如此一來,我就很輕易地收集到他們的腳印。從腳印的大小形狀加以區分,我得出結論,這個屋子裡的鬼魂,總共有四隻。其中兩個沒穿鞋的,一雙大腳一雙小腳,由此可判斷,應該是一男一女,兩個鬼魂之間也許沒有直接關係,但是他們在生前多半都是窮苦人家,以至於死的時候連鞋子都沒穿。另外一個穿鞋的,從哪細細的紋路來看,應該是一雙布鞋。解放以後,穿布鞋的人其實越來越少,即便連農村也是如此,從腳掌的大小來看,也應該是一位男性。剩下的那個三角形就比較容易區分了,舊社會對婦女捆腳掌的劣習,讓很多婦女的腳發育畸形,所謂“三寸金蓮”就是指的這個。不過既然這雙腳是束過的,那就首先意味著,這是一位女性,並且是有一定家族背景的女性,尋常的小戶人家,女兒還沒資格束腳呢。
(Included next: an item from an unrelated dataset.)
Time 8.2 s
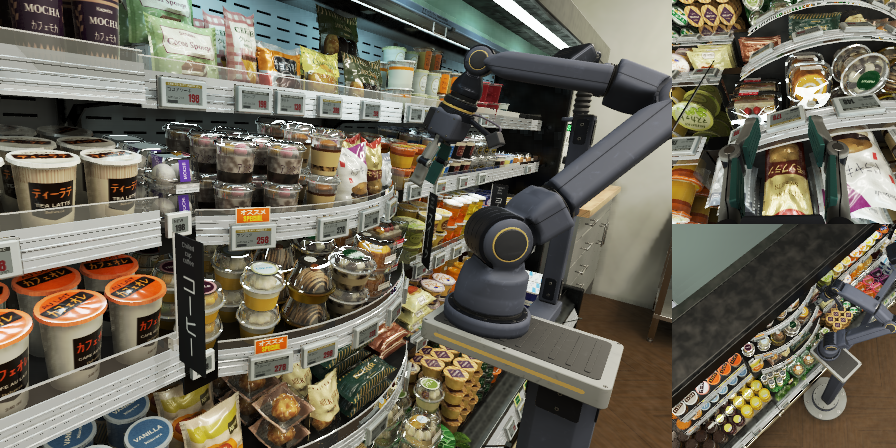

我迅速把找到的這些線索拼湊起來,並開始一一印證早前孩子說的那些話。那個“三寸金蓮”,如果沒有猜錯的話,應當就是那個把他的肩膀抓出淤痕的老婆婆,孩子說她看上去很悲傷,那個年代的人大多數都挺悲傷的吧,不過她如果是一個大家閨秀的話,沒理由死後沒人續接香火才對。而那個吊著下巴的人,應當就是那個光腳的男性,這類鬼魂以這樣的狀態出現,無非只有兩個可能,要麼就是他死的時候就是這個樣子,要麼就是死了太久,忘記了自己的樣子,以至於想要以人的形態出現的時候,卻給自己弄了個不倫不類的造型。
至於那個歪了臉的鬼魂,單憑這點線索,我是區分不出來的。不過依舊可以得知,它也是死去很久了,並且多半都忘記了自己的模樣。
這些鬼魂,都有一個不爭的共同點:它們都是在這附近死去的人。這點我是基本上可以確認的,大多數鬼魂,除了那些明顯的帶著強烈報復性的鬼魂之外,一般都無法遠離自己死去的那片地方,只能在附近某個程度的範圍內活動。這也就是為什麼常常有人會在某一個地方撞鬼,而隨後越來越多的人在這個地方撞鬼,而不會在別的地方遇到同一只鬼的原因。
這種地縛鬼,大多因為年代過於久遠,導致連鬼的意識也喪失了,給它們超度帶路,它們未必會乖乖配合。唯一驅使它出現活動的,要麼就是心裡深處無法釋懷的執念,要麼就是貪念著他人的香火。
我緩緩朝前走著,雖然右手的香只是普通的香,而不是兵馬香,煙霧不能給我指引方向和帶路,但是煙霧依舊是非常輕緩的,周圍任意一點輕微的攪動,都足以引起它劇烈的亂動。所以某種程度上,它還是能夠讓我感知到周圍的動靜,以及什麼時候該出紫微諱劈打,以及該朝著哪個方向劈。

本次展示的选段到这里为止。